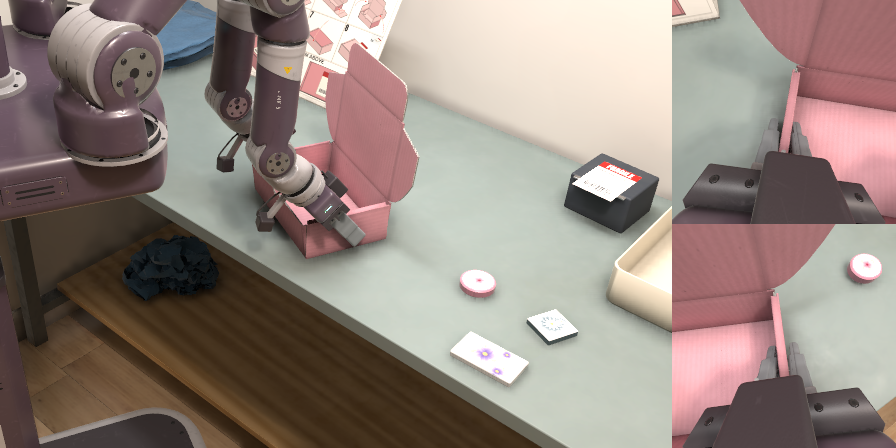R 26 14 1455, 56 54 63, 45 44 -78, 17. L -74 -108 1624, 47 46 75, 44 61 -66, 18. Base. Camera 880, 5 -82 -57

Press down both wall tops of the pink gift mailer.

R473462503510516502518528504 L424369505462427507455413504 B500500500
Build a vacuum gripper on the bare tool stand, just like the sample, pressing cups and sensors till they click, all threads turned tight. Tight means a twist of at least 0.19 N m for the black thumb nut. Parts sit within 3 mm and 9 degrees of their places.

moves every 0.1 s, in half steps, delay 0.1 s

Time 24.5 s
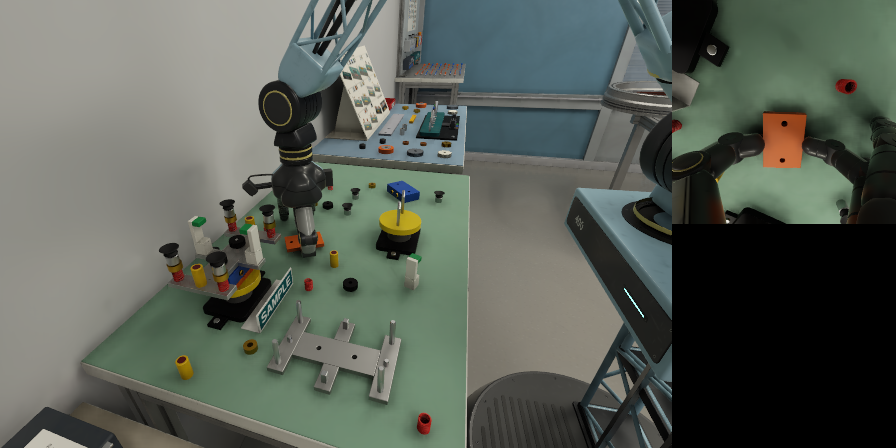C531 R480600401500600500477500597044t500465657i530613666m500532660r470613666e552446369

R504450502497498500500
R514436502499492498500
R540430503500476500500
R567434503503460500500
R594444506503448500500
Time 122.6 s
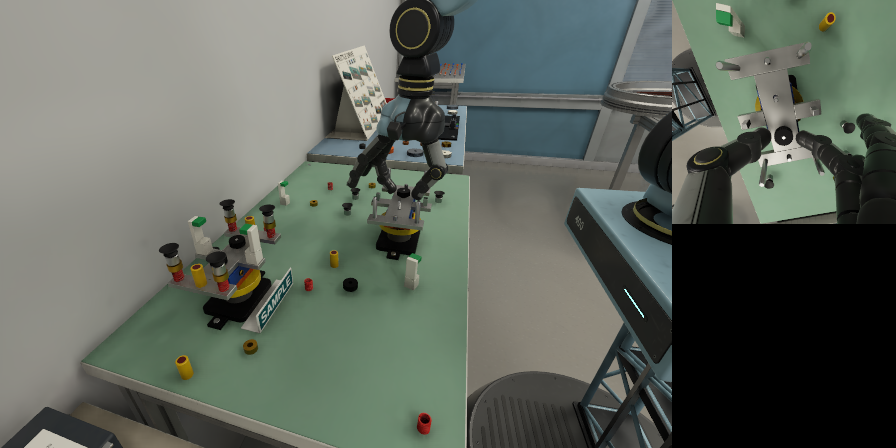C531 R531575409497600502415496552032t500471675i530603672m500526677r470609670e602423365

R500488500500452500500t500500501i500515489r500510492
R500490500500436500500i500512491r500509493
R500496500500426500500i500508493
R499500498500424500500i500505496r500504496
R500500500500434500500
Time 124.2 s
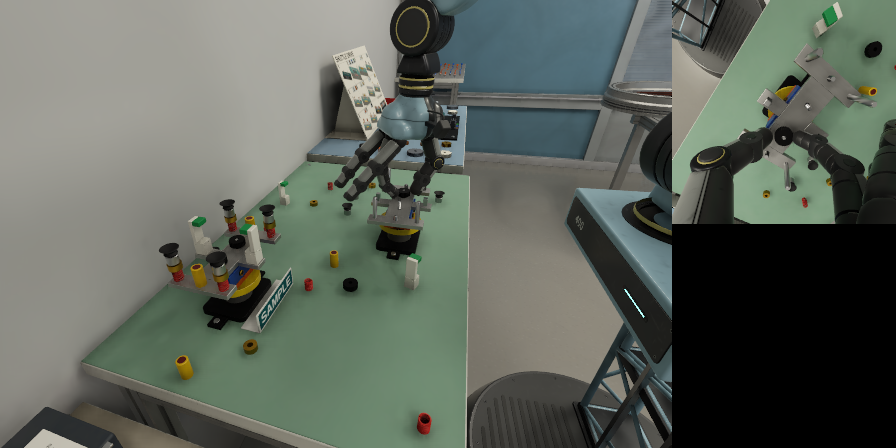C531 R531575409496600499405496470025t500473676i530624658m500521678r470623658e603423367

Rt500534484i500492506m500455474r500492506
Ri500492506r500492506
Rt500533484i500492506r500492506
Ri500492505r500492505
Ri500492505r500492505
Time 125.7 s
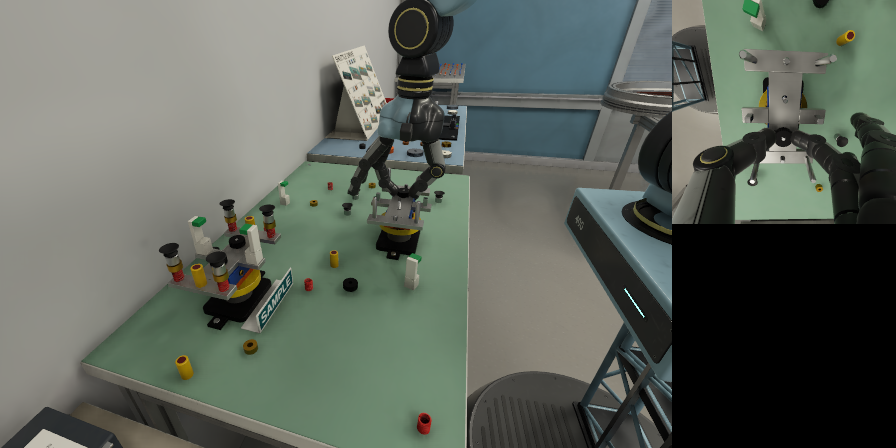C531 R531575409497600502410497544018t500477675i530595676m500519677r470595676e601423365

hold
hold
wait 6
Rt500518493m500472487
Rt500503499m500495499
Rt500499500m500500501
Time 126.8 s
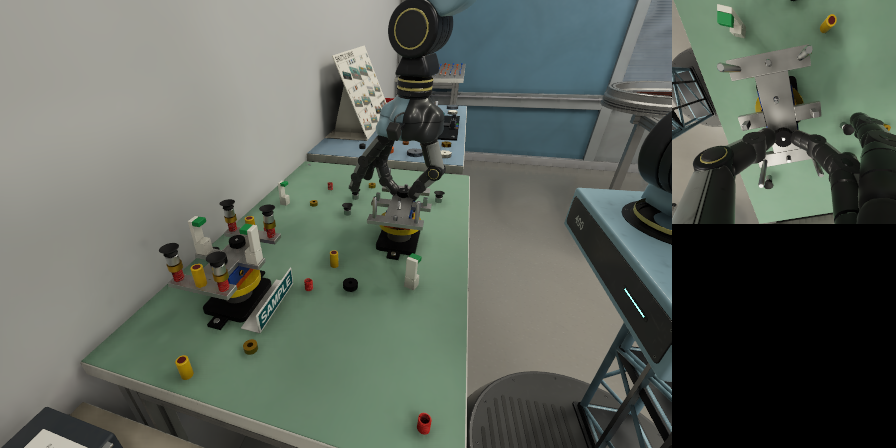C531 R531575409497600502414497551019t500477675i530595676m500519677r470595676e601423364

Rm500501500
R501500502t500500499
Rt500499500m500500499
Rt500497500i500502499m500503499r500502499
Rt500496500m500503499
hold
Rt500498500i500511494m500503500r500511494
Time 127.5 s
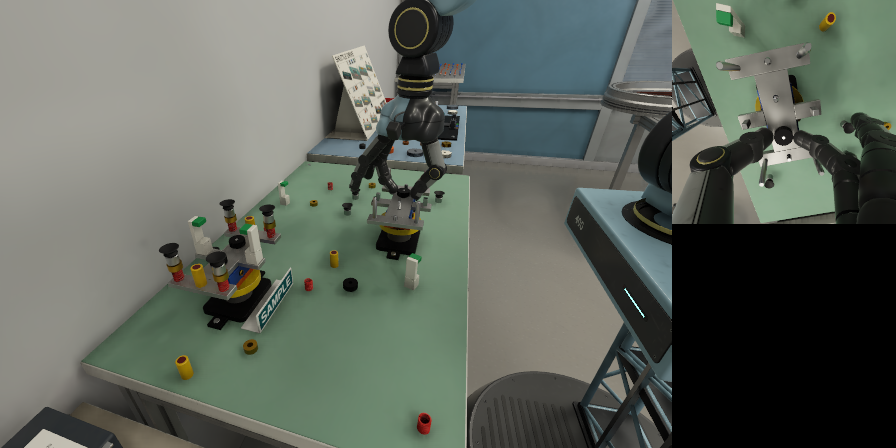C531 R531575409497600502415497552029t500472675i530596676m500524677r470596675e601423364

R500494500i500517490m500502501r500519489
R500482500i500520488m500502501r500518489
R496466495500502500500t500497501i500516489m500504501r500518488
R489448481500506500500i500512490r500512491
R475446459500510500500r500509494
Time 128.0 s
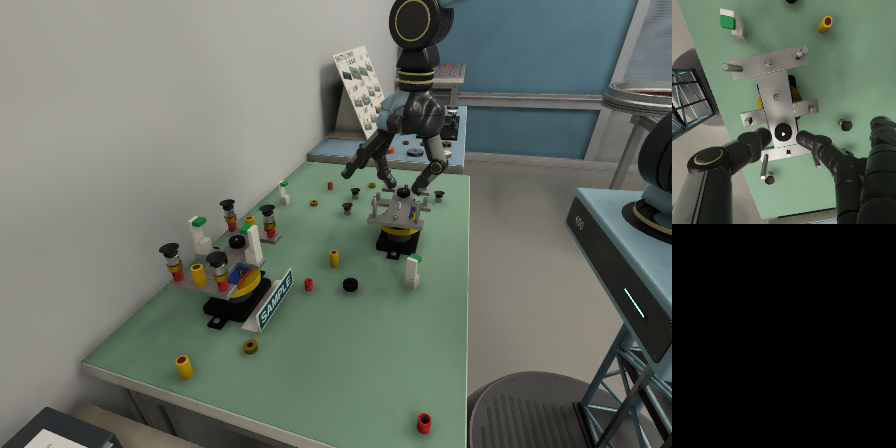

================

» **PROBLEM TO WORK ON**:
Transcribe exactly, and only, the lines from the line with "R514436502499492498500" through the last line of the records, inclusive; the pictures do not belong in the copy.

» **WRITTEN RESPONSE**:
R514436502499492498500
R540430503500476500500
R567434503503460500500
R594444506503448500500
Time 122.6 s
C531 R531575409497600502415496552032t500471675i530603672m500526677r470609670e602423365

R500488500500452500500t500500501i500515489r500510492
R500490500500436500500i500512491r500509493
R500496500500426500500i500508493
R499500498500424500500i500505496r500504496
R500500500500434500500
Time 124.2 s
C531 R531575409496600499405496470025t500473676i530624658m500521678r470623658e603423367

Rt500534484i500492506m500455474r500492506
Ri500492506r500492506
Rt500533484i500492506r500492506
Ri500492505r500492505
Ri500492505r500492505
Time 125.7 s
C531 R531575409497600502410497544018t500477675i530595676m500519677r470595676e601423365

hold
hold
wait 6
Rt500518493m500472487
Rt500503499m500495499
Rt500499500m500500501
Time 126.8 s
C531 R531575409497600502414497551019t500477675i530595676m500519677r470595676e601423364

Rm500501500
R501500502t500500499
Rt500499500m500500499
Rt500497500i500502499m500503499r500502499
Rt500496500m500503499
hold
Rt500498500i500511494m500503500r500511494
Time 127.5 s
C531 R531575409497600502415497552029t500472675i530596676m500524677r470596675e601423364

R500494500i500517490m500502501r500519489
R500482500i500520488m500502501r500518489
R496466495500502500500t500497501i500516489m500504501r500518488
R489448481500506500500i500512490r500512491
R475446459500510500500r500509494
Time 128.0 s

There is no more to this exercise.